This guide provides tips and tricks for optimizing the performance of your Lance applications.
Lance is designed to be thread-safe and performant. Lance APIs can be called concurrently unless explicitly stated otherwise. Users may create multiple tables and share tables between threads. Operations may run in parallel on the same table, but some operations may lead to conflicts. For details see :ref:`conflict_resolution`.
Most Lance operations will use multiple threads to perform work in parallel. There are two thread pools in lance: the IO thread pool and the compute thread pool. The IO thread pool is used for reading and writing data from disk. The compute thread pool is used for performing computations on data. The number of threads in each pool can be configured by the user.
The IO thread pool is used for reading and writing data from disk. The number of threads in the IO
thread pool is determined by the object store that the operation is working with. Local object stores
will use 8 threads by default. Cloud object stores will use 64 threads by default. This is a fairly
conservative default and you may need 128 or 256 threads to saturate network bandwidth on some cloud
providers. The LANCE_IO_THREADS
environment variable can be used to override the number of IO
threads. If you increase this variable you may also want to increase the io_buffer_size
.
The compute thread pool is used for performing computations on data. The number of threads in the
compute thread pool is determined by the number of cores on the machine. The number of threads in
the compute thread pool can be overridden by setting the LANCE_CPU_THREADS
environment variable.
This is commonly done when running multiple Lance processes on the same machine (e.g when working with
tools like Ray).

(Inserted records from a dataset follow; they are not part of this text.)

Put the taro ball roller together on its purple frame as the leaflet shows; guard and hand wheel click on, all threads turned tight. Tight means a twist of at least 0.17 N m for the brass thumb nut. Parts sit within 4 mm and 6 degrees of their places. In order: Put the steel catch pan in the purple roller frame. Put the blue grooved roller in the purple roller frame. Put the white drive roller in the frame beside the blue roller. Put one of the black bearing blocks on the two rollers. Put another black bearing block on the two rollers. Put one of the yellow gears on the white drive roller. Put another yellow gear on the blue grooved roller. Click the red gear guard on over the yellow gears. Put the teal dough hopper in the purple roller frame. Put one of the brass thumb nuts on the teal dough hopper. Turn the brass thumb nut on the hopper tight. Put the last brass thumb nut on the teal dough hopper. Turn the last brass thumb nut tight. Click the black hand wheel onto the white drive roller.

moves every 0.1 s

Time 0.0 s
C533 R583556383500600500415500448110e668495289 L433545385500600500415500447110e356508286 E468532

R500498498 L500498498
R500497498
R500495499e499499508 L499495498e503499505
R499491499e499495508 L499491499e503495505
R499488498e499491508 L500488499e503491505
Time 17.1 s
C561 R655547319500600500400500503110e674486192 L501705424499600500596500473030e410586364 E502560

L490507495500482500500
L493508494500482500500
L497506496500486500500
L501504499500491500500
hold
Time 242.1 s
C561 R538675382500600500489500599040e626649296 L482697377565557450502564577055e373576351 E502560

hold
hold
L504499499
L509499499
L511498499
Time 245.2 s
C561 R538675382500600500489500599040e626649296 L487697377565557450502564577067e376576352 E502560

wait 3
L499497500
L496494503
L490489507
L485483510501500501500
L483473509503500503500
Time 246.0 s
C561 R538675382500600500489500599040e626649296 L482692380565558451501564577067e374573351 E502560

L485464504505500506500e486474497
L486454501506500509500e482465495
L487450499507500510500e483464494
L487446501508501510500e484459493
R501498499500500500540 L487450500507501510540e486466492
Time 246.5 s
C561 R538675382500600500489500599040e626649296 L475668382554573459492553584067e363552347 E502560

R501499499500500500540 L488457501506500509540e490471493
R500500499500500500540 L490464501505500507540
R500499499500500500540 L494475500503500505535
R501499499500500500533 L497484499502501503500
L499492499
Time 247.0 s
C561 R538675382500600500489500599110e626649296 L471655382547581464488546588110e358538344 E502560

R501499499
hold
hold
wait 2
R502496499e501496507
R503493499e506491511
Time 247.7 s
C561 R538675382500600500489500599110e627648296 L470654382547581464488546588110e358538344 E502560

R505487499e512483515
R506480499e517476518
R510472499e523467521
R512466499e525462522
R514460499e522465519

Keep in mind that decoding data is a compute intensive operation, even if a workload
seems I/O bound (like scanning a table) it may still need quite a few compute threads to achieve peak
performance.
Lance is designed to be memory efficient. Operations should stream data from disk and not require loading the entire dataset into memory. However, there are a few components of Lance that can use a lot of memory.
Lance uses an index cache to speed up queries. This caches vector and scalar indices in memory. The
max size of this cache can be configured when creating a LanceDataset
using the index_cache_size
parameter. This cache is an LRU cached that is sized by "number of entries". The size of each entry
and the number of entries needed depends on the index in question. For example, an IVF/PQ vector index
contains 1 header entry and 1 entry for each partition. The size of each entry is determined by the
number of vectors and the PQ parameters (e.g. number of subvectors). You can view the size of this cache
by inspecting the result of dataset.session().size_bytes()
.
The index cache is not shared between tables. For best performance you should create a single table and share it across your application.
Searches (e.g. vector search, full text search) do not use a lot of memory to hold data because they don't
typically return a lot of data. However, scanning data can use a lot of memory. Scanning is a streaming
operation but we need enough memory to hold the data that we are scanning. The amount of memory needed is
largely determined by the io_buffer_size
and the batch_size
variables.
Each I/O thread should have enough memory to buffer an entire page of data. Pages today are typically between
8 and 32 MB. This means, as a rule of thumb, you should generally have about 32MB of memory per I/O thread.
The default io_buffer_size
is 2GB which is enough to buffer 64 pages of data. If you increase the number
of I/O threads you should also increase the io_buffer_size
.
Scans will also decode data (and run any filtering or compute) in parallel on CPU threads. The amount of data
decoded at any one time is determined by the batch_size
and the size of your rows. Each CPU thread will
need enough memory to hold one batch. Once batches are delivered to your application, they are no longer tracked
by Lance and so if memory is a concern then you should also be careful not to accumulate memory in your own
application (e.g. by running to_table
or otherwise collecting all batches in memory.)
The default batch_size
is 8192 rows. When you are working with mostly scalar data you want to keep batches
around 1MB and so the amount of memory needed by the compute threads is fairly small. However, when working with
large data you may need to turn down the batch_size
to keep memory usage under control. For example, when
working with 1024-dimensional vector embeddings (e.g. 32-bit floats) then 8192 rows would be 32MB of data. If you
spread that across 16 CPU threads then you would need 512MB of compute memory per scan. You might find working
with 1024 rows per batch is more appropriate.
In summary, scans could use up to (2 * io_buffer_size) + (batch_size * num_compute_threads)
bytes of memory.
Keep in mind that io_buffer_size
is a soft limit (e.g. we cannot read less than one page at a time right now)
and so it is not necessarily a bug if you see memory usage exceed this limit by a small margin.